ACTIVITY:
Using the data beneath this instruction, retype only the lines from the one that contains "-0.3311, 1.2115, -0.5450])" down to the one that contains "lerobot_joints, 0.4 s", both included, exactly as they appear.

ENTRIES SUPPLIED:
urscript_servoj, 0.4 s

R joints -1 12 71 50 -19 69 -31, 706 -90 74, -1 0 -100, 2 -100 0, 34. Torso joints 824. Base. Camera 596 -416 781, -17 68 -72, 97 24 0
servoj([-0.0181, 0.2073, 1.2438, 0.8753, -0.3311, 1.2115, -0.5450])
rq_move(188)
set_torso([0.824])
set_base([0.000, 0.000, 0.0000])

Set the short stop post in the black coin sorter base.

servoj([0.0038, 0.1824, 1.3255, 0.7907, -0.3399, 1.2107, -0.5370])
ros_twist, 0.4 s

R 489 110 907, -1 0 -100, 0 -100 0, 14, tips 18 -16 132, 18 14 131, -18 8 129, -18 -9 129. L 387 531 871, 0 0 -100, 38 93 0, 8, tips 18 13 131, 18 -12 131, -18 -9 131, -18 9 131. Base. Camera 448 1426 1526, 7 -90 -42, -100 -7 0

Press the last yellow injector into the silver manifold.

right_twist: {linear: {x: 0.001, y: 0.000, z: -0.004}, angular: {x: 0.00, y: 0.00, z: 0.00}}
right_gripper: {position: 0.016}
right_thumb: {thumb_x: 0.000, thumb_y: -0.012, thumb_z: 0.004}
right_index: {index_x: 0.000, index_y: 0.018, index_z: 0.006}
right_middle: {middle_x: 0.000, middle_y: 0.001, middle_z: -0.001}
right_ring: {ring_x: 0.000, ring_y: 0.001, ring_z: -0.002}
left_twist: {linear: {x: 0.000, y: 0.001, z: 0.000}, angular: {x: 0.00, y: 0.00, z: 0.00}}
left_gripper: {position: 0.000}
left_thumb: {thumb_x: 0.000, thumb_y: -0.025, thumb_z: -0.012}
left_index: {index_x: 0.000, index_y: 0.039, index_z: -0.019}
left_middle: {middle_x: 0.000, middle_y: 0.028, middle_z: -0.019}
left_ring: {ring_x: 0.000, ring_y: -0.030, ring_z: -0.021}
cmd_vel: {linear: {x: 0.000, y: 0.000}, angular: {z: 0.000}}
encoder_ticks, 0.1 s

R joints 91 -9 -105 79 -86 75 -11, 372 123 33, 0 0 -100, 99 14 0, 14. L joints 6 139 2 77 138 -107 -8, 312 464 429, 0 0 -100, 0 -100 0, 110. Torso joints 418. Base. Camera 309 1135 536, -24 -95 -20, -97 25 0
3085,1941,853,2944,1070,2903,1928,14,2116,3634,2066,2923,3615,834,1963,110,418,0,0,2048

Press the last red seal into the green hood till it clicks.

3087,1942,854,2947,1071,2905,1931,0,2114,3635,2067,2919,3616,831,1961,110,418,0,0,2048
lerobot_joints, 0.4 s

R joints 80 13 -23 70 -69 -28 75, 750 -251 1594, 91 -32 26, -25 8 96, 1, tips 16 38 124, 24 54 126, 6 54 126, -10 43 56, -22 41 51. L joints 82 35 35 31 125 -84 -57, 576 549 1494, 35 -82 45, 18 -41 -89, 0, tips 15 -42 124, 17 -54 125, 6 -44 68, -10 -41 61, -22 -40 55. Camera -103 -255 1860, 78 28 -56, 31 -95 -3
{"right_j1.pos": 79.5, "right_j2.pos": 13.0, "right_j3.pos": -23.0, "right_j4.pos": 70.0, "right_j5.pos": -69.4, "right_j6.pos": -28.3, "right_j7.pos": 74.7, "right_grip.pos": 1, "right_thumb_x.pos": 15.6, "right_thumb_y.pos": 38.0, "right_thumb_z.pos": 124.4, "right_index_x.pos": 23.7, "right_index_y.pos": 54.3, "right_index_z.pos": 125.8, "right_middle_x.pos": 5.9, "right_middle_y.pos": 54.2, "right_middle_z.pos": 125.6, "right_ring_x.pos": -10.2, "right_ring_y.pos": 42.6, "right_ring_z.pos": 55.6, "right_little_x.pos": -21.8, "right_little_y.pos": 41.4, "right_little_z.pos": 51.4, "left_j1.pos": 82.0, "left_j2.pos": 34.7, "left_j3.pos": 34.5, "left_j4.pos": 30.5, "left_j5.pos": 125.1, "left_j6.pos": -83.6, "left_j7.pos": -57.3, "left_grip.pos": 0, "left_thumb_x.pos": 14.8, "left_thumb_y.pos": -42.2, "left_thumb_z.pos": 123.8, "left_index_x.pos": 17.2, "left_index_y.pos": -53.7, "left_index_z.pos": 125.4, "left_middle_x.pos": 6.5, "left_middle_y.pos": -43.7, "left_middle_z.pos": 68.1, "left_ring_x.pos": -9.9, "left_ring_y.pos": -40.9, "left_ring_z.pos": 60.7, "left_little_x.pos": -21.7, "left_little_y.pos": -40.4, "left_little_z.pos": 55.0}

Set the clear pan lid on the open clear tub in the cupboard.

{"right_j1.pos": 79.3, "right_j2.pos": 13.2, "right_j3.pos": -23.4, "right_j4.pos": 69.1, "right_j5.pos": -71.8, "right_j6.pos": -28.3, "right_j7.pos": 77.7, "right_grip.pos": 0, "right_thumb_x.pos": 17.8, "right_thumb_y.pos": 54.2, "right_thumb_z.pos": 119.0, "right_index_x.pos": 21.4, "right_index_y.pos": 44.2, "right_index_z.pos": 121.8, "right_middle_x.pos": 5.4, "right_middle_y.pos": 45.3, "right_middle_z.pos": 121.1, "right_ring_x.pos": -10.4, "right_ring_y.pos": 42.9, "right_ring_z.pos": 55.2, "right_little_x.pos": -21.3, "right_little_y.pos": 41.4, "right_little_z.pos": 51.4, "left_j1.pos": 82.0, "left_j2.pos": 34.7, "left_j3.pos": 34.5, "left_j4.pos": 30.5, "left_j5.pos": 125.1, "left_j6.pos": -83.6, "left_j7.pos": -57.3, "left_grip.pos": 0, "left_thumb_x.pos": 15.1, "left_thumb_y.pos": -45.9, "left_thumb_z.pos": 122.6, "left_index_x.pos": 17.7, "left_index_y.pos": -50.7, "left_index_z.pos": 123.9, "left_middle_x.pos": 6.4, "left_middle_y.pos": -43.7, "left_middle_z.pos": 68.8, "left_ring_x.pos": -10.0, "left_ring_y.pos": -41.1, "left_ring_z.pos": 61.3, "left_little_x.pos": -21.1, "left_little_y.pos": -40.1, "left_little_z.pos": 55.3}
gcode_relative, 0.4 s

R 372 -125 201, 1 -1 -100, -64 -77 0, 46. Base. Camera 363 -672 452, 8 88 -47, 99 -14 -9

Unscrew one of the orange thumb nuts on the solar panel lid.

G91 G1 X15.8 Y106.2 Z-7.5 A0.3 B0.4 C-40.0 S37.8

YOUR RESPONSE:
servoj([-0.0181, 0.2073, 1.2438, 0.8753, -0.3311, 1.2115, -0.5450])
rq_move(188)
set_torso([0.824])
set_base([0.000, 0.000, 0.0000])

Set the short stop post in the black coin sorter base.

servoj([0.0038, 0.1824, 1.3255, 0.7907, -0.3399, 1.2107, -0.5370])
ros_twist, 0.4 s

R 489 110 907, -1 0 -100, 0 -100 0, 14, tips 18 -16 132, 18 14 131, -18 8 129, -18 -9 129. L 387 531 871, 0 0 -100, 38 93 0, 8, tips 18 13 131, 18 -12 131, -18 -9 131, -18 9 131. Base. Camera 448 1426 1526, 7 -90 -42, -100 -7 0

Press the last yellow injector into the silver manifold.

right_twist: {linear: {x: 0.001, y: 0.000, z: -0.004}, angular: {x: 0.00, y: 0.00, z: 0.00}}
right_gripper: {position: 0.016}
right_thumb: {thumb_x: 0.000, thumb_y: -0.012, thumb_z: 0.004}
right_index: {index_x: 0.000, index_y: 0.018, index_z: 0.006}
right_middle: {middle_x: 0.000, middle_y: 0.001, middle_z: -0.001}
right_ring: {ring_x: 0.000, ring_y: 0.001, ring_z: -0.002}
left_twist: {linear: {x: 0.000, y: 0.001, z: 0.000}, angular: {x: 0.00, y: 0.00, z: 0.00}}
left_gripper: {position: 0.000}
left_thumb: {thumb_x: 0.000, thumb_y: -0.025, thumb_z: -0.012}
left_index: {index_x: 0.000, index_y: 0.039, index_z: -0.019}
left_middle: {middle_x: 0.000, middle_y: 0.028, middle_z: -0.019}
left_ring: {ring_x: 0.000, ring_y: -0.030, ring_z: -0.021}
cmd_vel: {linear: {x: 0.000, y: 0.000}, angular: {z: 0.000}}
encoder_ticks, 0.1 s

R joints 91 -9 -105 79 -86 75 -11, 372 123 33, 0 0 -100, 99 14 0, 14. L joints 6 139 2 77 138 -107 -8, 312 464 429, 0 0 -100, 0 -100 0, 110. Torso joints 418. Base. Camera 309 1135 536, -24 -95 -20, -97 25 0
3085,1941,853,2944,1070,2903,1928,14,2116,3634,2066,2923,3615,834,1963,110,418,0,0,2048

Press the last red seal into the green hood till it clicks.

3087,1942,854,2947,1071,2905,1931,0,2114,3635,2067,2919,3616,831,1961,110,418,0,0,2048
lerobot_joints, 0.4 s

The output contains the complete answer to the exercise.